Der Druck auf meiner Blase machte sich wieder bemerkbar.

„Nicht böse sein Schatz, aber jetzt muss ich wirklich auf die Toilette“, meinte ich.

„Nein, bin ich nicht!“, gähnte mir Berry entgegen.

Ich stand auf und ging ausnahmsweise auf Berrys Toilette, der Druck war einfach zu groß. Als ich total erleichtert wieder ins Zimmer trat, fand ich Berry friedlich schlafend vor. Ich setzte mich wieder zu ihm und streichelte sanft über seine Hand.

*-*-*

Die heiße Dusche tat gut. Abby hatte mich unter Protest aus dem Krankenhaus geholt, weil sie meinte, eine ordentliche Dusche und etwas zu essen, würden wieder einen Menschen aus mir machen. Ich schloss einfach die Augen und ließ das Wasser über meinen Körper fließen.

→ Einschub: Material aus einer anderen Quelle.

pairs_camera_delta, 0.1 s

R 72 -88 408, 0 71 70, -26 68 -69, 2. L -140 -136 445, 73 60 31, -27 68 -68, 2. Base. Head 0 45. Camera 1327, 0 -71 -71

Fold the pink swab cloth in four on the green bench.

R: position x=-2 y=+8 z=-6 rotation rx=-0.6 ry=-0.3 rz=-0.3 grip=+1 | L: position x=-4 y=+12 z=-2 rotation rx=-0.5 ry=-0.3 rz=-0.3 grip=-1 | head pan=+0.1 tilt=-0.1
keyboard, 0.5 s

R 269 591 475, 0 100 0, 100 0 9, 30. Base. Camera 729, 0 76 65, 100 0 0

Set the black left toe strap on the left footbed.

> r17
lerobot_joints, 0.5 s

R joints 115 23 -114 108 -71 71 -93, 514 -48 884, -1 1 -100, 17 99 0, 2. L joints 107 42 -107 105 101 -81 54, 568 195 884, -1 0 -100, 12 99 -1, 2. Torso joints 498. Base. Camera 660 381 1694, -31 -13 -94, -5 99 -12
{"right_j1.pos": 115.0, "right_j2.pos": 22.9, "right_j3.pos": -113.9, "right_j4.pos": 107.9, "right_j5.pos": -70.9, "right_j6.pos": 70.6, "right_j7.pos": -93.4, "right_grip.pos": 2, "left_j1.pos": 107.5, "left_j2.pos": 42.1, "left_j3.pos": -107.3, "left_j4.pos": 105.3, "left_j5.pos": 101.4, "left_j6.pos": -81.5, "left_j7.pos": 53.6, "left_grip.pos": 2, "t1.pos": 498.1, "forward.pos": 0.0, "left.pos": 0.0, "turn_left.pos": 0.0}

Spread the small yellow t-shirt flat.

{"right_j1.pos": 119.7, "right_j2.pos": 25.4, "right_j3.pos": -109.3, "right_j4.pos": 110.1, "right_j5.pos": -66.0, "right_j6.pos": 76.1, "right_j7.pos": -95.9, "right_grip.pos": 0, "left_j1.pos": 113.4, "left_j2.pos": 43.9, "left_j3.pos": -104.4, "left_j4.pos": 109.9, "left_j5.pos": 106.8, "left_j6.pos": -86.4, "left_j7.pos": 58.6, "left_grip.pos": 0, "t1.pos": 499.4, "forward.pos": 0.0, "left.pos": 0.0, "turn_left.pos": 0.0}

Ich wurde aus meinem Wachtraum gerissen, als jemand an die Badtür klopfte. Ich drehte das Wasser ab.

„Ja?“, rief ich.

„Tom? Hier will dich jemand sprechen“, hörte ich Abby rufen.

„Okay, ich beeile mich. Wer ist es denn?“

„Nathaniel.“

„Danke…, ich bin gleich fertig.“

Was wollte Nath von mir? Ich stieg aus der Duschkabine und trocknete mich notdürftig ab. Da ich natürlich nichts mit ins Bad genommen hatte, wickelte ich einfach das Handtuch um meine Hüften.

Mit noch tropfenden Haaren verließ ich das Bad und fand Nath, auf meinem Sessel sitzend, vor.

„Hallo… Nath“, meinte ich und wurde etwas verlegen.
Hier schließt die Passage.